We found that the best fare had us flying Iceland Air and connecting through Iceland before arriving in Paris.  It's too bad we didn't figure out a night or two in Iceland to try to see the Northern Lights   We were so happy to finally nail down all the details of our adventure in France that we couldn't fit Iceland too.

However, shortly into our first leg on Iceland Air I realized the northern lights were inside the plane!  "Ladies and gentlemen, the Captain has turned on the aurora borealis. If you haven't already done so, please stow your carry-on luggage underneath the seat in front of you and focus on the overhead bin."

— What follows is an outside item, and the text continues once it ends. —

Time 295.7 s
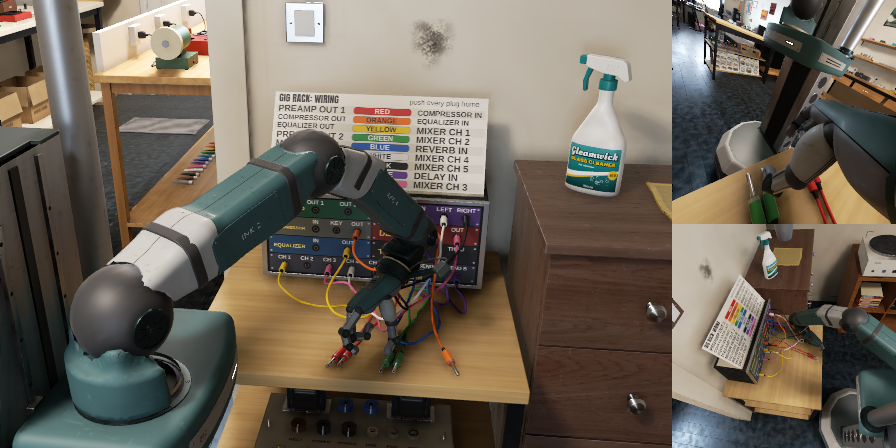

After the long flight and the 40 minute train ride in from Charles De Gaulle, to come up the steps of the Saint Michel metro and out into the sunlight of the Latin Quarter was so surreal.  Just an incredible feeling to suddenly be in the heart of Paris.


And we were so excited to know our accommodation was right there in the Latin Quarter, just a couple blocks from Place Saint-Michel. When we got to our door we found our airbnb instructions to get into our place were exactly as stated.  When we opened the apartment door it was obvious that the pictures taken for the Airbnb listing were all taken from standing in the exact same spot. The accommodation was true to it's neighborhood, in that it's size was only a quarter of a normal apartment. The kitchen was ridiculously small.  But it really didn't matter. It was a terrific location, with a comfortable bed and a balcony view of Paris life.
After dropping off our stuff we got right back out there.  Not sure we how it happened but we ended up on a hop on and off.

We didn't have a plan for that day of arrival and ended up for dinner near apartment at a touristy spot we felt.  But we were tourists too.  We were there to see the city's history and maybe get a glimpse of the real Parisian life elsewhere.  We had a table outside on a beautiful night and we made it there.